Uma imagem de desleixo e de descuido. Para Luis Marques Mendes, que falava no seu habitual comentário televisivo na SIC Notícias, é isto que os portugueses retêm dos últimos casos de incompatibilidades de ministros, o mais recente, de Pedro Nuno Santos, revelado pelo Observador. Embora considere que a incompatibilidade gerada pela sua sociedade (e pela quota que detém nela), não tenha uma importância maior, considera que se, ao entrar no Governo, o ministro tivesse deixado de ser sócio-gerente, o caso não tinha existido. “É descuido.”
Lembrando o parecer em que o Governo se escuda para dizer que não há incompatibilidade, Marques Mendes lembra — como é explicado na notícia do Observador — que a lei foi, desde então, alterada. “Para ser coerente, o Governo devia pedir novo parecer da PGR ou uma atualização do parecer anterior.”
Assim, considera que este caso, somado ao do ministro Manuel Pizarro e ao da ministra Ana Abrunhosa, “todos em conjunto, dão uma imagem pública muito negativa: negativa para o Governo e negativa para os políticos em geral”.
Acordo na concertação social: grande vitória de Costa
Sobre o acordo na concertação social anunciado no sábado e assinado este domingo, Marques Mendes considera que politicamente é bom para o país e para o Governo. “Em tempo de crise, de guerra, de grande ansiedade e incerteza, um acordo como este gera confiança na sociedade, até porque é um acordo plurianual.” Além disso, frisou, nos primeiros seis meses de mandato, “tudo tem corrido mal ao Governo” e “esta é a primeira grande vitória de António Costa”. Dá-lhe credibilidade, mostra abertura ao diálogo por parte da maioria absoluta e ajuda à paz social, defendeu o comentador.
Apesar disso, Marques Mendes considera que em termos económicos, no plano da competitividade, nada muda. “Falta-lhe ambição. Nada muda em termos estruturais. Quando crescermos, vamos continuar a crescer abaixo dos nossos concorrentes diretos, os Países do Leste. Mas é melhor ter acordo do que não ter.”
OE2023: arriscado e irrealista
Em tempo de guerra, diz Marques Mendes, este “é o Orçamento do Estado de maior incerteza de que temos memória”. Mais: “é prudente e positivo no défice e na dívida”; “arriscado na meta para o PIB”; “irrealista na previsão da inflação” e “arriscadíssimo no investimento, que o governo considera vir a ser o motor do crescimento em 2023”.
Como pontos positivos, destaca a redução do défice para 0,9% do PIB, a redução da dívida para 110,8% do PIB, a estabilização da taxa de desemprego, o aumento do salário mínimo nacional e a atualização dos escalões de IRS.

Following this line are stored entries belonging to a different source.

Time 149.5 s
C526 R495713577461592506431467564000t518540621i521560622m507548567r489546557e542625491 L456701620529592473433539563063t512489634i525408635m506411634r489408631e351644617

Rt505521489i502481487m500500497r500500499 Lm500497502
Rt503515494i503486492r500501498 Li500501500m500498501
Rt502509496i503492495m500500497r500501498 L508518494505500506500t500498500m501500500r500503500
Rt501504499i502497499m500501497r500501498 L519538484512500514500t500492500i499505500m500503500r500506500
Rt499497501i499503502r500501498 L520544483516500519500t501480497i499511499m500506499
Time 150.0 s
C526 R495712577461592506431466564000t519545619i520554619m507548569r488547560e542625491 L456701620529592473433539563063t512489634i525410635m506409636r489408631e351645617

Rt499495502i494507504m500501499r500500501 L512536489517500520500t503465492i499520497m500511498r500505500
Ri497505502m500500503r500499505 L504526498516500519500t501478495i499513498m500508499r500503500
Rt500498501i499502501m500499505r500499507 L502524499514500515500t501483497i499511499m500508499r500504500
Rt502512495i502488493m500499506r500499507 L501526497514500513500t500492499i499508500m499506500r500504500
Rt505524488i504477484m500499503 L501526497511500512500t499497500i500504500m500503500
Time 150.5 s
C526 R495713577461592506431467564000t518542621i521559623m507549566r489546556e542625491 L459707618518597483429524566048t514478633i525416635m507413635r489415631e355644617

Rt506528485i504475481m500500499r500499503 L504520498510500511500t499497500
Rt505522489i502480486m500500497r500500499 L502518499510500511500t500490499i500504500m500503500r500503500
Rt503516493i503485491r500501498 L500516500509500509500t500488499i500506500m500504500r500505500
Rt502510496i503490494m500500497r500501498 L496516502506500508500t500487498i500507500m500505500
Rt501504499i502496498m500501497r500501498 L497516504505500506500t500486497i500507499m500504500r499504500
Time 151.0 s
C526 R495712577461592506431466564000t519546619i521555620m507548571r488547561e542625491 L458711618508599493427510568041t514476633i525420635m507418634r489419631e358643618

“Nas circunstâncias em que estamos a viver, tão importante quanto ter um OE prudente é falar verdade às pessoas, ao contrário do que sucedeu nas pensões. A verdade, mesmo desconfortável, é sempre melhor que a ilusão”, completou.
Apoios sociais: já vêm tarde, mas são indispensáveis
Marques Mendes lembra também que começam nesta semana a ser pagos os apoios aos pensionistas e às famílias por causa da inflação: “Já vêm tarde, mas são indispensáveis por uma razão social, por um imperativo de combate à pobreza e por uma razão política.”
O comentador lembra que proteger “os mais frágeis da sociedade” é fundamental, até porque “a vida das famílias mais pobres é um drama”, numa altura em que os preços do cabaz de compras se mantém em subida e se vive uma crise energética.
“Além destas razões sociais, há também uma razão política que justifica estes apoios: evitar radicalismos e populismos na sociedade. Só há uma forma de o conseguir: promovendo a coesão social. Em tempo de crise e de guerra mais se justifica um apelo à consciência social e à solidariedade coletiva”, defendeu.
Salários. Provavelmente não havia alternativa
Comentando os aumentos previstos para a função pública, e a nova perda de poder de compra, Marques Mendes disse que a isto se chama austeridade. “Provavelmente por razões orçamentais não havia alternativa. O Estado tem limitações financeiras, por causa do défice e da dívida. E duvido que outro governo atuasse de forma muito diferente.”
Ainda assim, os problemas existem e vai afetar sobretudo os quadros mais qualificados da função pública — médicos e professores — que poderão fugir para o setor privado. “Perde a Administração Pública e perde o país.”
O segundo problema está relacionado com António Costa: “Quando chegou ao poder, prometeu acabar com a austeridade. Chegou mesmo a dizer que essa foi uma opção do governo de Passos Coelho. Ora, como se vê, está a quebrar essa promessa. É o que sucede quando se fazem discursos demagógicos. A austeridade não é uma escolha dos governos. Ninguém aplica austeridade por prazer. Aplica-se austeridade por necessidade, não por opção.”